- Incumbent Arunan Arulampalam since January 1, 2024
- Type: Mayor
- Formation: June 18, 1774
- First holder: Thomas Seymour

= Mayor of Hartford, Connecticut =

Political office in the United States

The following table lists the individuals who served as mayor of Hartford, Connecticut, their political party affiliations, and their dates in office, as well as other information.

==History==
The city of Hartford switched from a mayor–council government to a council–manager government in 1947. The mayor was chosen from among the city council until 1969, when the mayor began to be directly elected in partisan elections.
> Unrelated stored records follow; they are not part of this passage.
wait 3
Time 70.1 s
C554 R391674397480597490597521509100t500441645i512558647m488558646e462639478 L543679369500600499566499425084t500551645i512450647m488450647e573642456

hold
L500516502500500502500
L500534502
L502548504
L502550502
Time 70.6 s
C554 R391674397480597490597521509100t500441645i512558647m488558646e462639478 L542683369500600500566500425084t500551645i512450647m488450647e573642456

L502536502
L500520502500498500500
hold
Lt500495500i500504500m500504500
In the 1990s and early 2000s, there were three unsuccessful efforts to amend to city charter to switch from a "weak mayor" system to a "strong mayor" system. Advocates for reform argued a switch to a strong-mayor system would "ameliorate the sense of citizen frustration with the Hartford government and the many problems facing the city," such as a significant drop in the city's population (11.1% from 1990 to 1994, the largest drop for a large U.S. city), crime, a broken school system (which had been taken over by the state), an overstaffed and costly fire department, and a scandal-ridden police department, as well as lackluster economic development. Under the system then in place, the mayor had no vote in the city council, and had only the power to veto council legislation. The city council was also solely responsible for hiring or firing the city manager, with the mayor having no formal role. The mayor also lacked effective executive power; it was the city manager who appointed and supervised department heads. The mayor could only hire and fire his own secretary. Moreover, the mayor's salary was very low, $30,000, which discouraged qualified candidates from running. Because of this system, the mayor's influence was based solely on his "ability to cobble together a council coalition," and the mayor's functions were mostly those of "a policy advocate rather than a player in policy implementation."

in 2000, proposed charter revisions written by a Charter Revision Commission would have eliminated the city manager, made the mayor the chief executive of the city, increase the mayor's salary from $30,000 to $105,000, increased the size of the city council (from nine to fifteen), and switched to elections of council members by ward rather than at-large. The proposed charter revisions were put to a vote in a city special election; the majority of voters supported the revisions, but the revision fell short of the required 15% of all registered voters, and so the proposal failed.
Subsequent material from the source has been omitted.